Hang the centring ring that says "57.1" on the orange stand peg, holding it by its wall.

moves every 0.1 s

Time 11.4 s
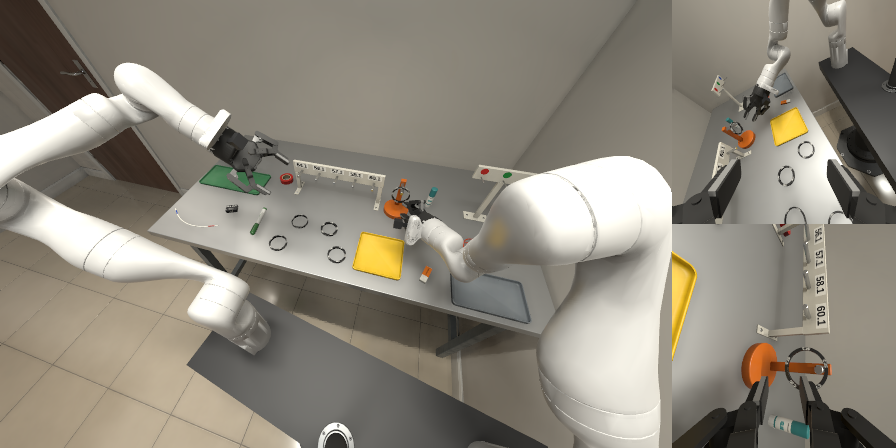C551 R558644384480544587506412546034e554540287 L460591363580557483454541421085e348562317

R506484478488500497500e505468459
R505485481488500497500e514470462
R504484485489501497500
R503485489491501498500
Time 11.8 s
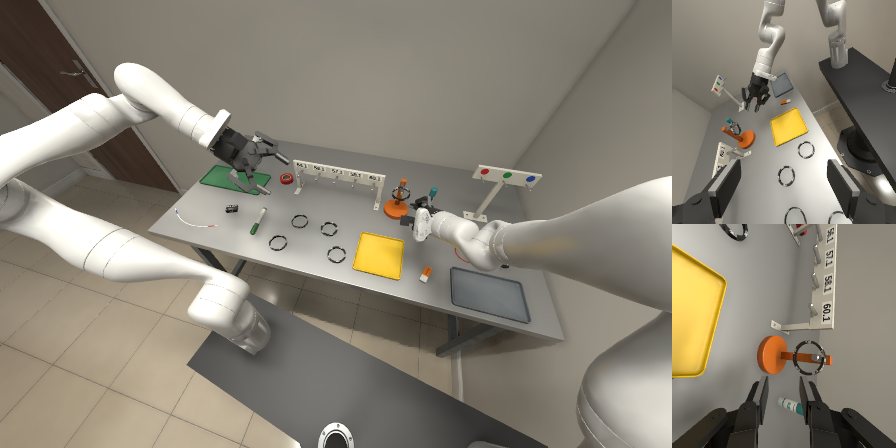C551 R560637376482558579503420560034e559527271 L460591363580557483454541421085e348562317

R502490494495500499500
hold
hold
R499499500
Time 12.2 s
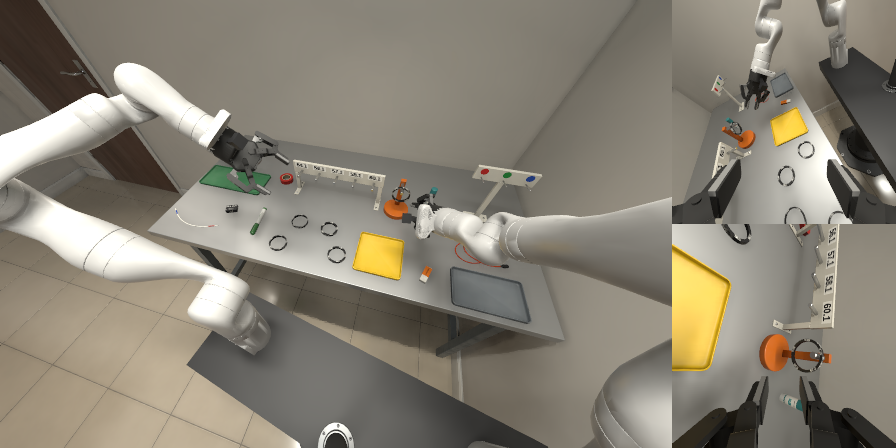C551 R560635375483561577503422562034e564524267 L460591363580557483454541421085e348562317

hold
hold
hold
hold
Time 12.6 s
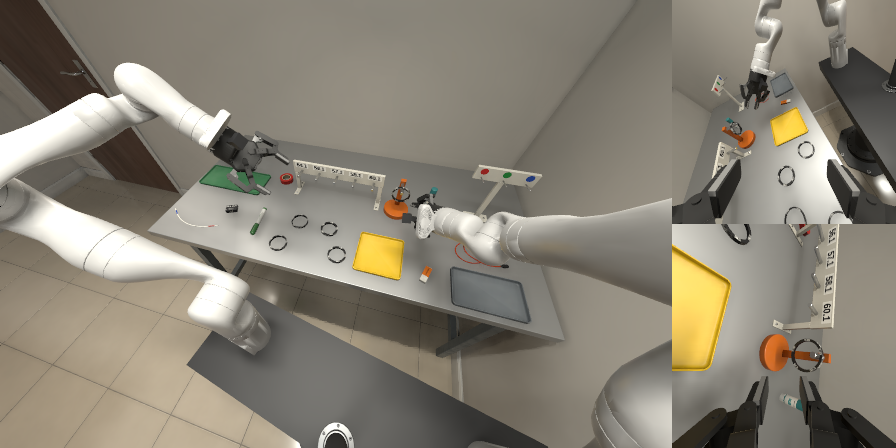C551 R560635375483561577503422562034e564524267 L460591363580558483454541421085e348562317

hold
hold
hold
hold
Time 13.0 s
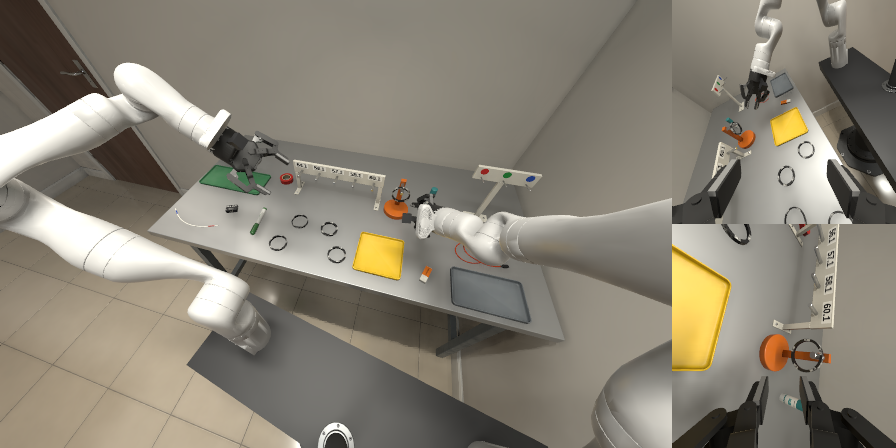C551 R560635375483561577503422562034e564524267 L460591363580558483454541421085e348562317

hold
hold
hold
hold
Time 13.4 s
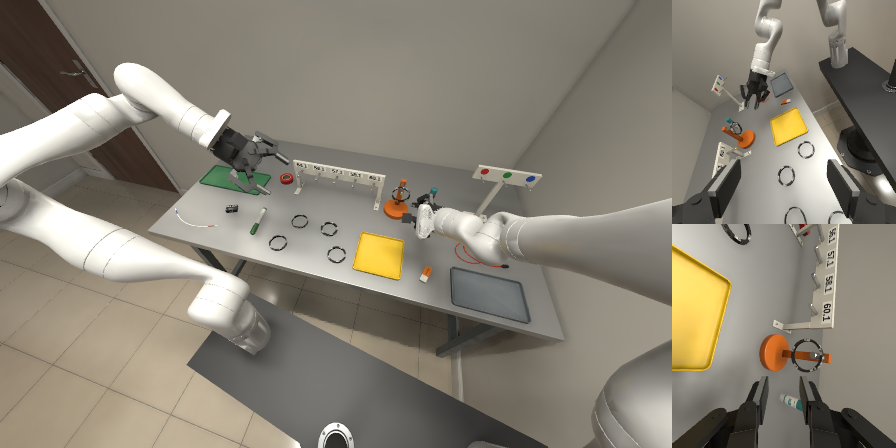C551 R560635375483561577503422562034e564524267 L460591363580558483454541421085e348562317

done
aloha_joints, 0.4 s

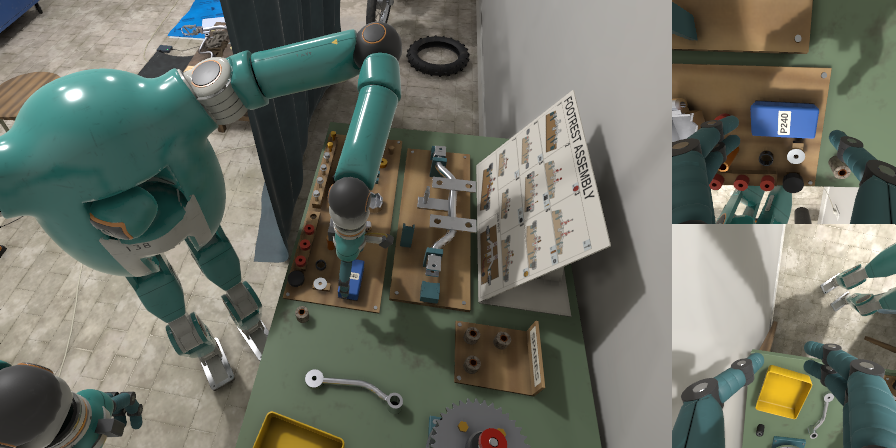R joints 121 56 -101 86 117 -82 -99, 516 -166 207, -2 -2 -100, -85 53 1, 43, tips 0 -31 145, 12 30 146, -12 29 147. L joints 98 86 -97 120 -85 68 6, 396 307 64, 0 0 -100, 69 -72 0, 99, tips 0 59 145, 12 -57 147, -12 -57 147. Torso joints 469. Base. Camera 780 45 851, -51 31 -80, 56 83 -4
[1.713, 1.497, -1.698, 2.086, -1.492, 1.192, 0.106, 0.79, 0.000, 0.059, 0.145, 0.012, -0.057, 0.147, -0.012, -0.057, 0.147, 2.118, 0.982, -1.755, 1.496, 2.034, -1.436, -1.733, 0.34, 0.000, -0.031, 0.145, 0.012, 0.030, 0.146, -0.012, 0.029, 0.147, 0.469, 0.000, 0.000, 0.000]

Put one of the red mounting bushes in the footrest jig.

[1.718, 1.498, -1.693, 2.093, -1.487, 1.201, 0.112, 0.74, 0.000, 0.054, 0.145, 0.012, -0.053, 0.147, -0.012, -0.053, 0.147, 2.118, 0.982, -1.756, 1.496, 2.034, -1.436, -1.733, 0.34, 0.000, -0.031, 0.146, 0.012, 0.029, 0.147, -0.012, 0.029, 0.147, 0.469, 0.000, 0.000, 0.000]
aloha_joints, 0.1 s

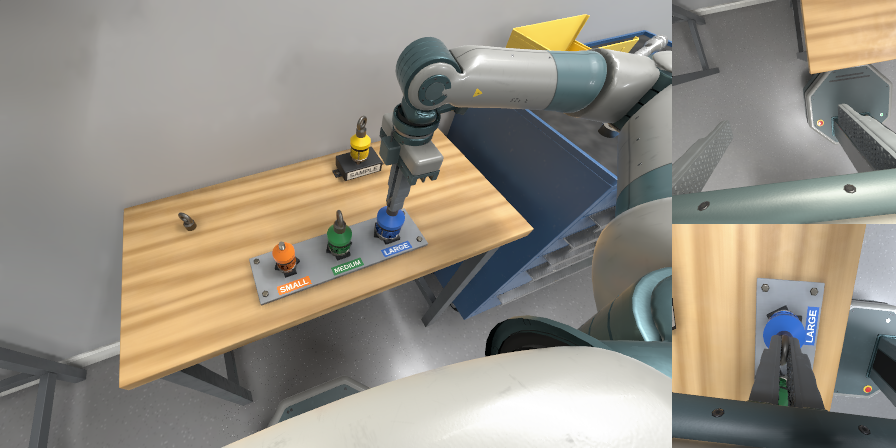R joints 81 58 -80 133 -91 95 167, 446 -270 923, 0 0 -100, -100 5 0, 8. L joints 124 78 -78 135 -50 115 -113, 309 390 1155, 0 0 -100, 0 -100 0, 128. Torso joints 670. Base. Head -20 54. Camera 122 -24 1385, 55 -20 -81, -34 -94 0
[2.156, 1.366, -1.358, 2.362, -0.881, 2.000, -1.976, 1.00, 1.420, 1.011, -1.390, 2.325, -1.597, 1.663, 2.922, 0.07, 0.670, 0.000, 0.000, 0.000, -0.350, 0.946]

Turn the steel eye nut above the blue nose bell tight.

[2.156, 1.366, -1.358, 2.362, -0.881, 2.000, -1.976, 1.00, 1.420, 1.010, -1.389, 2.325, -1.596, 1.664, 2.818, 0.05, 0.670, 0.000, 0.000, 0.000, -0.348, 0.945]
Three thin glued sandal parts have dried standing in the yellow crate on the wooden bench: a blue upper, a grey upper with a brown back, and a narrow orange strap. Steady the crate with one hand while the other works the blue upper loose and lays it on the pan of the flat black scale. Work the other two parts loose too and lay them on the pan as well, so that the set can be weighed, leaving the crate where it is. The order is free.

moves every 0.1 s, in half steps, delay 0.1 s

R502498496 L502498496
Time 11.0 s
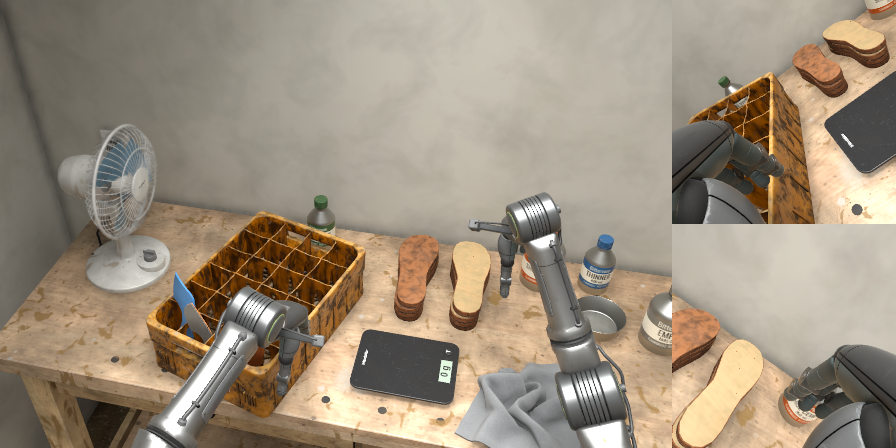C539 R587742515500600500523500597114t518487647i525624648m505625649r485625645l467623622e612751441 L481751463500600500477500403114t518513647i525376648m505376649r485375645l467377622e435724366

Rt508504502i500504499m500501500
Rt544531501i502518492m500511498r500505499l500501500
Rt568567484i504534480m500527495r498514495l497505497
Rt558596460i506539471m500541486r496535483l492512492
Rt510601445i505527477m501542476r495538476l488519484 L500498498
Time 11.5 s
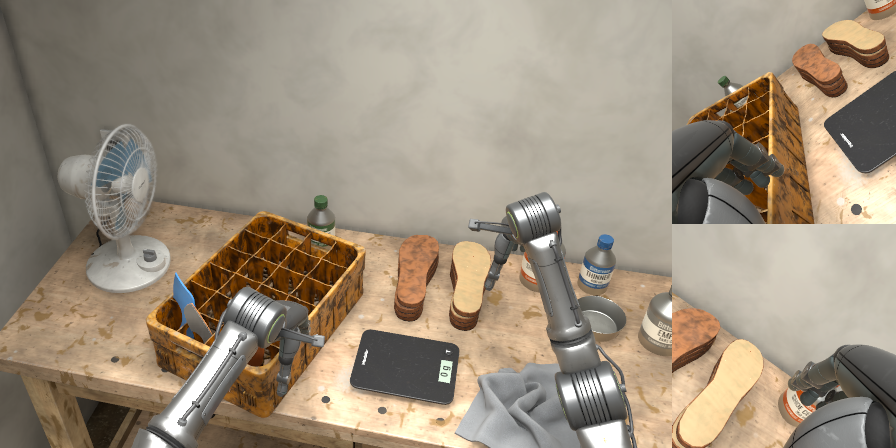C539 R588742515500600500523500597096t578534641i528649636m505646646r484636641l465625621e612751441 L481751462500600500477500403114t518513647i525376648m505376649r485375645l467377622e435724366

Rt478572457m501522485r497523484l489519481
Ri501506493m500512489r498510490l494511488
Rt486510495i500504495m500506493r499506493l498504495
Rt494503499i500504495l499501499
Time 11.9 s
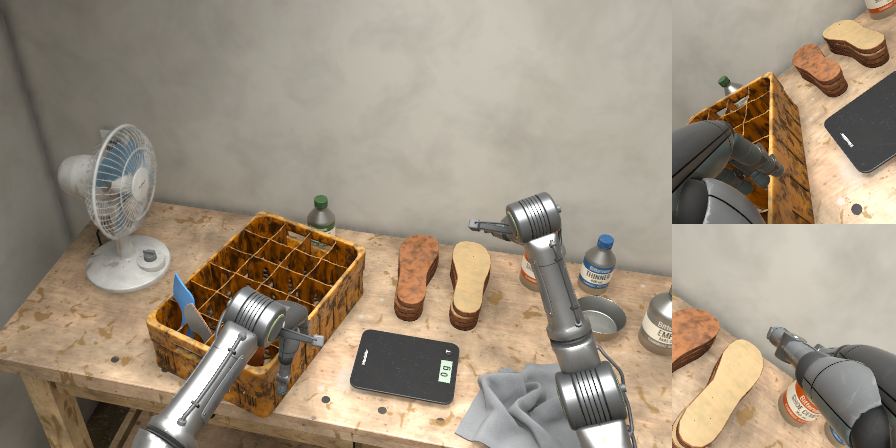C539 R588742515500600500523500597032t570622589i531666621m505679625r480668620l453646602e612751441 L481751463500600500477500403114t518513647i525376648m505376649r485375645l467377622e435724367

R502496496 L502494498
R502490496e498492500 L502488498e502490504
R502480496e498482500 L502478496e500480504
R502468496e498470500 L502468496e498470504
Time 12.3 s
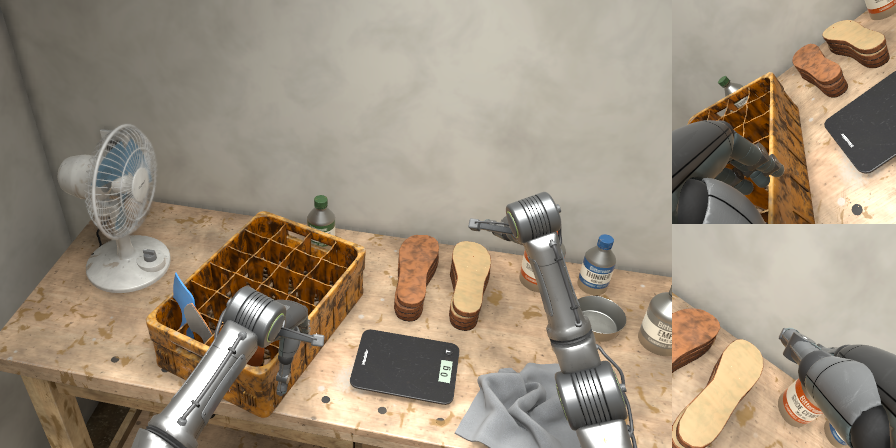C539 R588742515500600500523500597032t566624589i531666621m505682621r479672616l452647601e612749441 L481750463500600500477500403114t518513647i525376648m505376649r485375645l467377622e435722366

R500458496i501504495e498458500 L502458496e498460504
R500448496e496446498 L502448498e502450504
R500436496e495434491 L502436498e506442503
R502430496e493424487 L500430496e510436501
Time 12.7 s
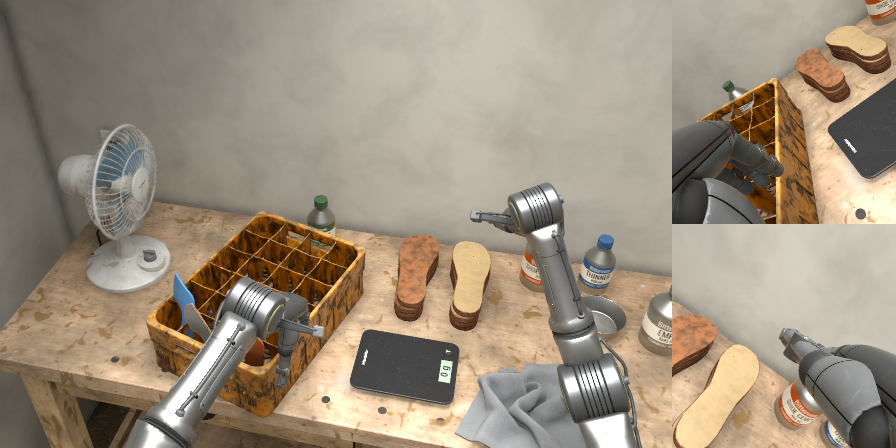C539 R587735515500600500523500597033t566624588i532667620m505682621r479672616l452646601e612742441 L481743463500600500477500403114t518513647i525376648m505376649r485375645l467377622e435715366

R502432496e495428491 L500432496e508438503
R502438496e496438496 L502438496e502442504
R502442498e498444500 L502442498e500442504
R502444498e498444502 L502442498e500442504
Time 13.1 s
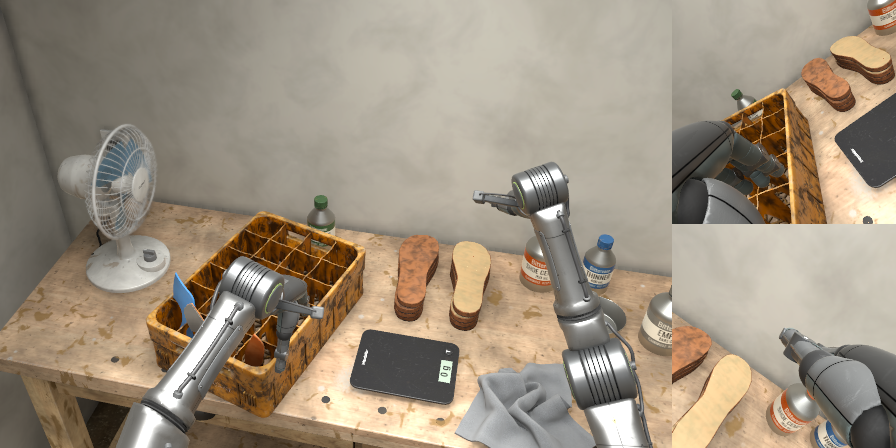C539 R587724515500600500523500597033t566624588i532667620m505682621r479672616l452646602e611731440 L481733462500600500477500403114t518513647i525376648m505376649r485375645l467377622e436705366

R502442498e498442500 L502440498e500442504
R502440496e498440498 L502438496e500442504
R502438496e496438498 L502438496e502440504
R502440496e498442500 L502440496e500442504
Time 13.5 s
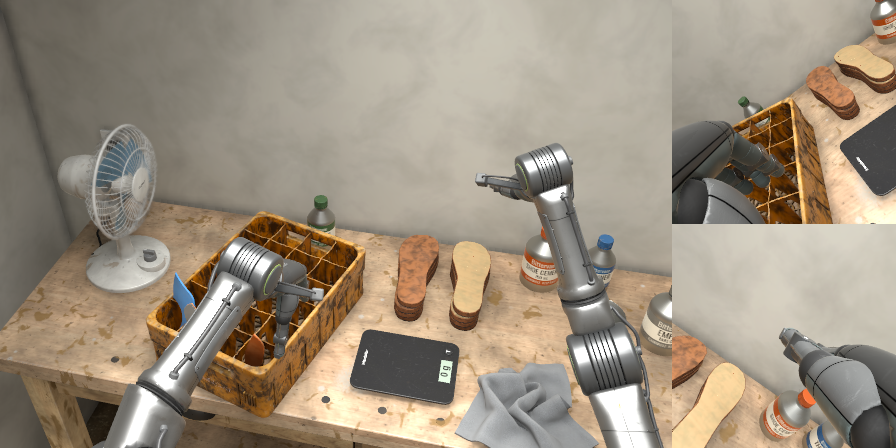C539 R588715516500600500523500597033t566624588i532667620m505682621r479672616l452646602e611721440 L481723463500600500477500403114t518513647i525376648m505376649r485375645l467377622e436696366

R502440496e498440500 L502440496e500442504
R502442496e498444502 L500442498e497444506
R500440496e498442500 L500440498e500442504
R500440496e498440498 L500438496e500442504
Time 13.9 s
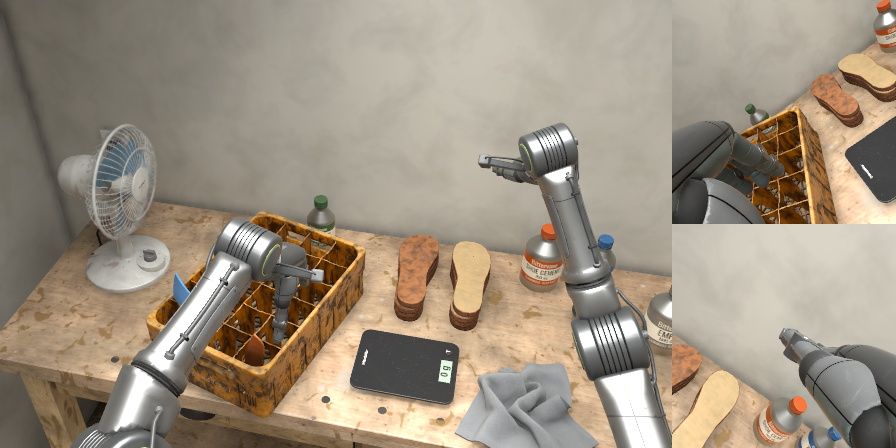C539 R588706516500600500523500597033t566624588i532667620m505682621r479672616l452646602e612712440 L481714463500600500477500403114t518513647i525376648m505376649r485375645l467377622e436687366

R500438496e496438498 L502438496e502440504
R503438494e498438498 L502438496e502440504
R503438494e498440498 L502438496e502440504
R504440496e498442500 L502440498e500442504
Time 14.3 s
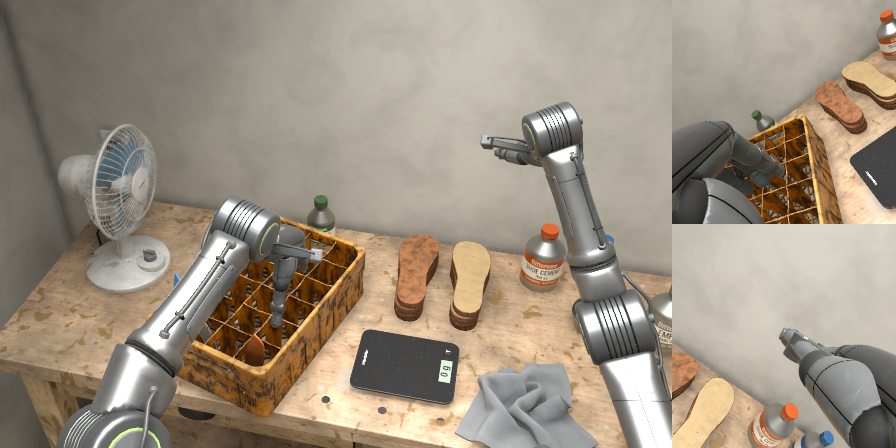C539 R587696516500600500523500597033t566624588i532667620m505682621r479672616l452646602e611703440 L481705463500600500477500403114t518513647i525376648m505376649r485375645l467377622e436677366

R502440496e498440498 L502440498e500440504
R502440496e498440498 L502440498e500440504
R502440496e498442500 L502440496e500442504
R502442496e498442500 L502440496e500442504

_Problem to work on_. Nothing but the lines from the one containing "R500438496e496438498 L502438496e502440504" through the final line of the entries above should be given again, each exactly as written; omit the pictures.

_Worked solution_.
R500438496e496438498 L502438496e502440504
R503438494e498438498 L502438496e502440504
R503438494e498440498 L502438496e502440504
R504440496e498442500 L502440498e500442504
Time 14.3 s
C539 R587696516500600500523500597033t566624588i532667620m505682621r479672616l452646602e611703440 L481705463500600500477500403114t518513647i525376648m505376649r485375645l467377622e436677366

R502440496e498440498 L502440498e500440504
R502440496e498440498 L502440498e500440504
R502440496e498442500 L502440496e500442504
R502442496e498442500 L502440496e500442504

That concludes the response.